Меня тронули и послужили стимулом в работе статья Корнелии Бринк (Cornelia Brink) «Secular Icons: Looking at Photographs from Nazi Concentration Camps» в журнале «History & Memory» vol.12, no 1 (Spring/Summer 2000) и превосходная книга Барби Зелизер (Barbie Zelizer) «Remembering to Forget: Holocaust Memory Through the Camera’s Eye» (University of Chicago Press, 1998), откуда я позаимствовала цитату из Липпмана. Ценная информация и анализ карательных бомбардировок иракских деревень британской авиацией в 1920—1924 гг. содержатся в статье Джеймса Корама (James S. Corum // Aerospace Power Journal [Winter 2000]), который преподает в Училище перспективных военно-воздушных исследований на базе ВВС Максвелл в Алабаме. Об ограничениях на работу фотожурналистов во время Фолклендской войны и войны в Персидском заливе рассказано в двух важных книгах: John Taylor. Body Horror: Photojournalism, Catastrophe and War (Manchester University Press, 1998) и Caroline Brothers. War and Photography (Routledge, 1997). На с. 178—184 своей книги Каролин Брадерс резюмирует аргументы, опровергающие подлинность фотографии Капы. Противоположная точка зрения: статья Ричарда Уилана (Richard Whelan) «Robert Capa’s Falling Soldier» в журнале «Aperture» no. 166 (Spring 2002).
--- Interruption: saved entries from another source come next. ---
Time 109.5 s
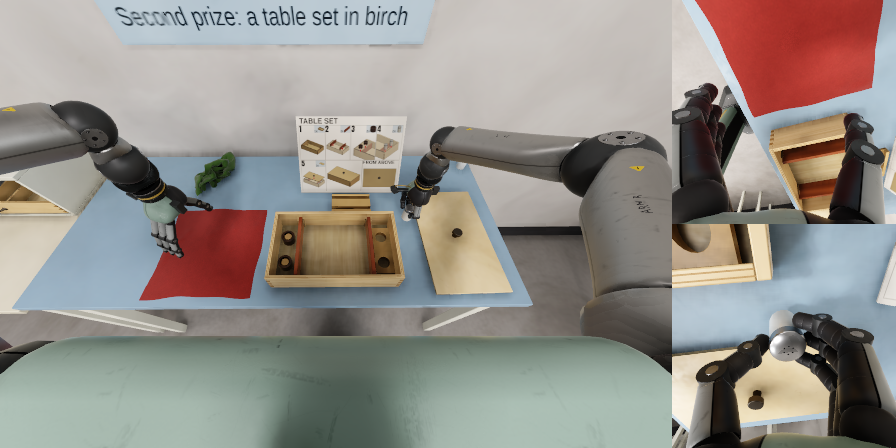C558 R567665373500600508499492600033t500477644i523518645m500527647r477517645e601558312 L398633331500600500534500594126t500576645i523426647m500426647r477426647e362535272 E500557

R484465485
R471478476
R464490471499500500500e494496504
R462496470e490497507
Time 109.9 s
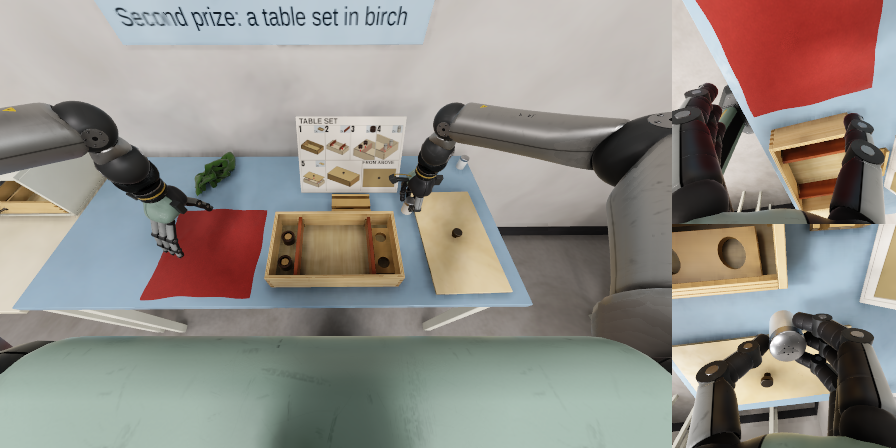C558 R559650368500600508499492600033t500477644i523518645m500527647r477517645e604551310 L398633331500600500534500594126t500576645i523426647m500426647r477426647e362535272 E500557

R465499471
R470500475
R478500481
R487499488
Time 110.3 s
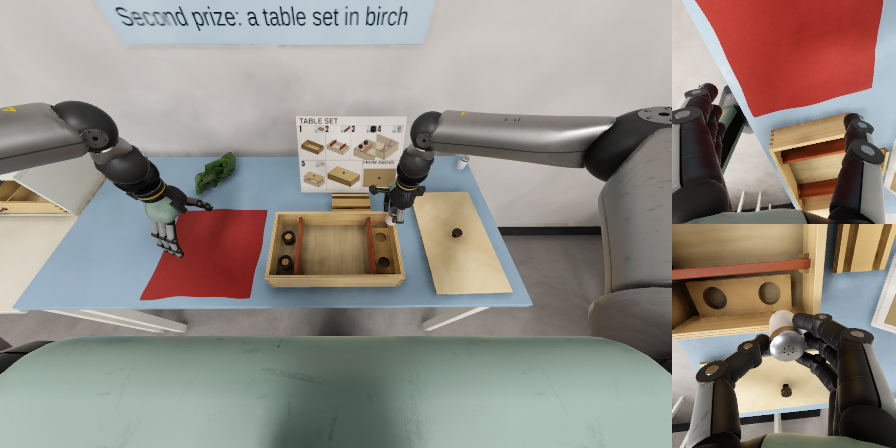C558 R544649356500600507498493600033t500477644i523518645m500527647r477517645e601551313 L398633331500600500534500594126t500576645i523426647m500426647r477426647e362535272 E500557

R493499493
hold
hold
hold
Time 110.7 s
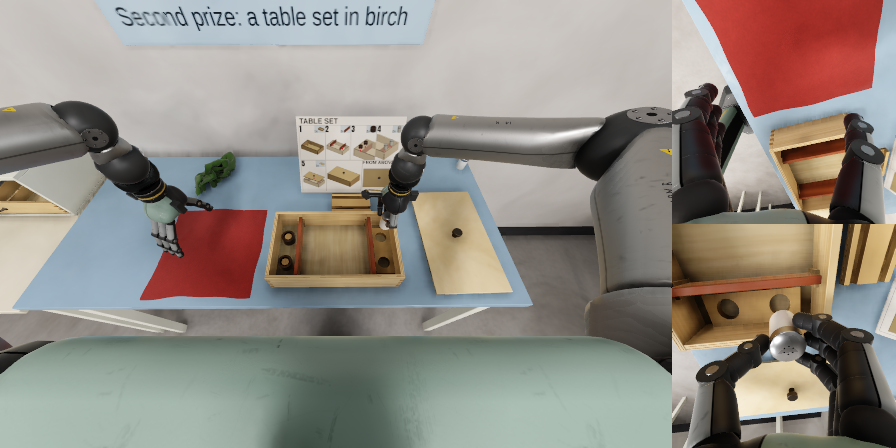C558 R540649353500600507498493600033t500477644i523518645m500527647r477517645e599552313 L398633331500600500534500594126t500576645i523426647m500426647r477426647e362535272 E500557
Уилан останавливается на морально неоднозначных обстоятельствах фронтовой работы фотографа, в которых, по его утверждению, Капе случайно удалось сфотографировать гибель республиканского солдата.

Сведениями о Роджере Фентоне я обязана статье Натали Хьюстон (Natalie M. Houston) «Reading the Victorian Souvenir: Sonnets and Photographs of the Crimean War» в журнале «The Yale Journal of Criticism» vol. 14, no 2 (Fall 2001). О двух вариантах фентоновского снимка «Долина смертной тени» я узнала от Марка Хоуарта-Бута из музея Виктории и Альберта; оба воспроизведены в книге Ulrich Keller. The Ultimate Spectacle: A Visual History of the Crimean War (Routledge, 2001). Сообщение о реакции британцев на фотографию непогребенных британских солдат после сражения у Спион-Коп содержится в книге «Early War Photographs» (New York Graphic Society, 1974), со ст авленной Патом Ходжсоном (Pat Hodgson). То, что Александр Гарднер, по всей вероятности, переместил тело конфедератского солдата для своей фотографии, показал Уильям Фрассанито (William Frassanito) в книге «Gettysburg: A Journey in Time» (Scribner ’s, 1975). Цитата из Гюстава Муанье взята из книги Дэвида Риффа (David Rieff) «A Bed for the Night: Humanitarianism in Crisis» (Simon & Schuster, 2002).

И вот уже много лет я продолжаю учиться, беседуя с Иваном Нагелом.